You really need- A decent computer- one that can handle the below A decent DAW of your choice.

Just like the modern equivalent of of a violin- invented so that families could get together and be what my friends call a “Boogie Box”.

Really was- in the 1500’s, these came about for that reason. That’s why a “cello” means “little”. Strings as a thing didn’t come into a dominant thing till the 1650’s. I”ve done it again, gone all history.

Like said, they’re an instrument in their own right.They have a history of compromise and adaptation – just like these instruments from the past. And take a while to learn.

Last but my no means least, a really good clean converter to get your sound in and out the computer.

Now, this is said with the full disclosure that I am an Audient costumer. But I went to them. One with negligible latency if you’re recording acoustic instruments.

And a piano, but most DAW’s will have a music keyboard one can play from the computer keyboard.

Record someone else? A microphone. I use a Slate ML1. Goes neutral sound in to the computer and can be changed after that, but that’s my pick. Have found the best converters are Audient.

That really is it, apart from something good enough to listen through. Headphones do the job, research if needing to know more.

You’re completely set up!Save and dump the last thing you’ve done. Forget it.Start from scratch.

1) Set up a click or a loop

2) Now imagine yourself the conductor, at the centre of a big group of musicians.

3) Move your hands about, then plonk them on the keyboard and fly away. Perhaps listen to previous composers you love.

4) Start adding the violins and the rest of the string section, the woodwinds then the brass.

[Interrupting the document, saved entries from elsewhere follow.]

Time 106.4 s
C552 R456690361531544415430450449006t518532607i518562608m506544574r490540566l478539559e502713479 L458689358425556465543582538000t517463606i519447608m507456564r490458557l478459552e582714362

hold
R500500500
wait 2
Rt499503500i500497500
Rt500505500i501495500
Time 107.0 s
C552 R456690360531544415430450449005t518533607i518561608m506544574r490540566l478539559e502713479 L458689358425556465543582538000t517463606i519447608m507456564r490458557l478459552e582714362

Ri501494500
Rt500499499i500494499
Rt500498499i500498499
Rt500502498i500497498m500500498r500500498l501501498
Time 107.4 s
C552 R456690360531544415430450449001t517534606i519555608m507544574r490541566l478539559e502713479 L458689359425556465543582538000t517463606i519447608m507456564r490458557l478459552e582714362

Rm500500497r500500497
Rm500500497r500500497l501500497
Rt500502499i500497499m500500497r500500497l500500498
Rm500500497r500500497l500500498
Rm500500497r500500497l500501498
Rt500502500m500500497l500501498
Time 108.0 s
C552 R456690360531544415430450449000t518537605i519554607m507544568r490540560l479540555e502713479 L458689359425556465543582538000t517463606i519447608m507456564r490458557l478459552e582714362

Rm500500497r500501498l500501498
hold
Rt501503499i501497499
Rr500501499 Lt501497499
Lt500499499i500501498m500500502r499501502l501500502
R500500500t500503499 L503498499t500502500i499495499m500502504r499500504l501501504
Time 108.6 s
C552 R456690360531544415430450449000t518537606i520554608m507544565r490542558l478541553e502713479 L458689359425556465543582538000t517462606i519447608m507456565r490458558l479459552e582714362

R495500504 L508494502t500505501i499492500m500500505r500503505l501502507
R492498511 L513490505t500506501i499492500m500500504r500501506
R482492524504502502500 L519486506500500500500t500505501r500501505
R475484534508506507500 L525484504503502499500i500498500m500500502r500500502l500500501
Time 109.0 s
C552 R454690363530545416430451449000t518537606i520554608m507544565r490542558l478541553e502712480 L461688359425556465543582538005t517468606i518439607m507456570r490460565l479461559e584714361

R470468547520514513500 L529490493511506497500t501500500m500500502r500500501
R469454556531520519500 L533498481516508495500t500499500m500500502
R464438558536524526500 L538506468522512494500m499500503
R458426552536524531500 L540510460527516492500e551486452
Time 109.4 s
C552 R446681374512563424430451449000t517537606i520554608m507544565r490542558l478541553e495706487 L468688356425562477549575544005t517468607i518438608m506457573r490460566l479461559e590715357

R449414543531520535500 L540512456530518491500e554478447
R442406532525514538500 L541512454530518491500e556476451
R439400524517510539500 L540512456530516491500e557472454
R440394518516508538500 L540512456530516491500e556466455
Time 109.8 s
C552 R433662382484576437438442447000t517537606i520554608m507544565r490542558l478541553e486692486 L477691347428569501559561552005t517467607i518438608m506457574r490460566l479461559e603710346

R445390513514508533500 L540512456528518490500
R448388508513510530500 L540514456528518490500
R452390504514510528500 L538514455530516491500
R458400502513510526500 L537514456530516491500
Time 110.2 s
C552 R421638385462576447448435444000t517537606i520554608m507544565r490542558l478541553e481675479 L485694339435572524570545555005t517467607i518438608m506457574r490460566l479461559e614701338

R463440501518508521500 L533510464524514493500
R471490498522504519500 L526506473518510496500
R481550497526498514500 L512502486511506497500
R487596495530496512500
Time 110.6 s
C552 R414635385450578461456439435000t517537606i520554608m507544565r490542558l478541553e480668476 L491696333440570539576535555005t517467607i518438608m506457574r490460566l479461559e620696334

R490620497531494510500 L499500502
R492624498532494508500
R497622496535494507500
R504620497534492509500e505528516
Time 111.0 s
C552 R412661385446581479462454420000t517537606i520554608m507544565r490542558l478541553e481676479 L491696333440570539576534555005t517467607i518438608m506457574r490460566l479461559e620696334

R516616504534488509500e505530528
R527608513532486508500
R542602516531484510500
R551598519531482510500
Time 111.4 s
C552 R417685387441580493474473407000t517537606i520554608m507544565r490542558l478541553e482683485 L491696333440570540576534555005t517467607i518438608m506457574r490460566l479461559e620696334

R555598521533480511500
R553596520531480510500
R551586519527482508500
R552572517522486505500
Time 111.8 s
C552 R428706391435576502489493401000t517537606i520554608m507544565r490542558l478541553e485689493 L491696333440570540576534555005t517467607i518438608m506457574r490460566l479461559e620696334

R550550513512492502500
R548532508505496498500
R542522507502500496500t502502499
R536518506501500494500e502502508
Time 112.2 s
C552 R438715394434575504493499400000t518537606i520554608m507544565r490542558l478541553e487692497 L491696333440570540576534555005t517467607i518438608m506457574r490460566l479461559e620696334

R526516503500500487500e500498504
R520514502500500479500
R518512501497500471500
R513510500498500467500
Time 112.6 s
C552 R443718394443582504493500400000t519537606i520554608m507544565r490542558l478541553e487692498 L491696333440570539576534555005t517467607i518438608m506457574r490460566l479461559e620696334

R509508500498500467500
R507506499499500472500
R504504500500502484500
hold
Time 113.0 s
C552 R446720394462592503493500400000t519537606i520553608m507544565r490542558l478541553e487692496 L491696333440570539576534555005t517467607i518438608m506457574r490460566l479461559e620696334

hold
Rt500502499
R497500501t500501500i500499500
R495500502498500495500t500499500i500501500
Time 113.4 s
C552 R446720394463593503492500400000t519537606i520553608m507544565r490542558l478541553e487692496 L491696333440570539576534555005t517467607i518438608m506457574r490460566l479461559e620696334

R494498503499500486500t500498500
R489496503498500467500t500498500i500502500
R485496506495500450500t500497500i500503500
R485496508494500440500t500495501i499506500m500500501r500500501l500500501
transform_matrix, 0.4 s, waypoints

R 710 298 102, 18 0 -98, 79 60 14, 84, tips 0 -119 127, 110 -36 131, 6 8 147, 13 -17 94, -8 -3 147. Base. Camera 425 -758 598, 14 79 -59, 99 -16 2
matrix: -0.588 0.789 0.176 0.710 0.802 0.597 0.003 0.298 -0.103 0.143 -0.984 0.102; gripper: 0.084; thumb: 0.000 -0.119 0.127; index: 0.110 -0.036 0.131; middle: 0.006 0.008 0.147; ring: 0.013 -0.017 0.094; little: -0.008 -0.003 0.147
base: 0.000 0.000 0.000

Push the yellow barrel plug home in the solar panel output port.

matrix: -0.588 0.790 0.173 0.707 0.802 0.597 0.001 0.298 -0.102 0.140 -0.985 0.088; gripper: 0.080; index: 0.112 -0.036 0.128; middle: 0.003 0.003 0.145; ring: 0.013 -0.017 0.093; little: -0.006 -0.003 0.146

If it needs percussion in the form of Tympani, Snare Drums and Bass Drum., add that too. And what else it wants, like choir.

So easy, and you’re done. Ignore whether you went outside the real-life range, this is a synth. It’s a different instrument, one that can do so much more, on to the next.

Orchestral Range Pic

3. The Modern Orchestra

The Modern Orchestra

Not much to say here, basically you can do anything, add anything etc etc etc. In any configuration too.

On top of the classical orchestra, add anything you like. Bingo a modern orchestra. Add really anything, then start removing the strings, woodwind and brass.Still a modern orchestra.

A composer called Mahler was the one who pushed things around the turn of the century.Then everything got bigger.

Onwards from him, composers scratched their heads regarding how to be bigger, better, newer, and forgot all about the audience.

Nowadays, you’ve heard everything that can exist in stereo- I have no idea how it’ll sound in 50 years, 100 years on etc.

Guess it’’l be down to how one actually hears and makes, we’ve reached the end of normal technological advances in music.

Though some quarters would have you believe that endless repetitions of the same artists or those who appear as them is the future, you know it isn’t.

Peter_Oundjian – Conductor_of_Toronto_Symphony_Orchestra_2014 here

4. Last Steps

Last steps

Take your score (and it is a score, even if you have put in the notes on a keyboard. Nearly all DAWs will output a bunch of notes like a score.

Pick up anything. Bang it and record it. Bounce it all down.

Nowadays, you’ve heard everything that can exist in stereo- I have no idea how it’ll sound in 50 years, 100 years on.

Guess it’ll be down to how one actually hears and makes, we’ve reached the end of normal technological advances in music.

Though some quarters would have you believe that endless repetitions of the same artists or those who appear as them is the future, you know it isn’t.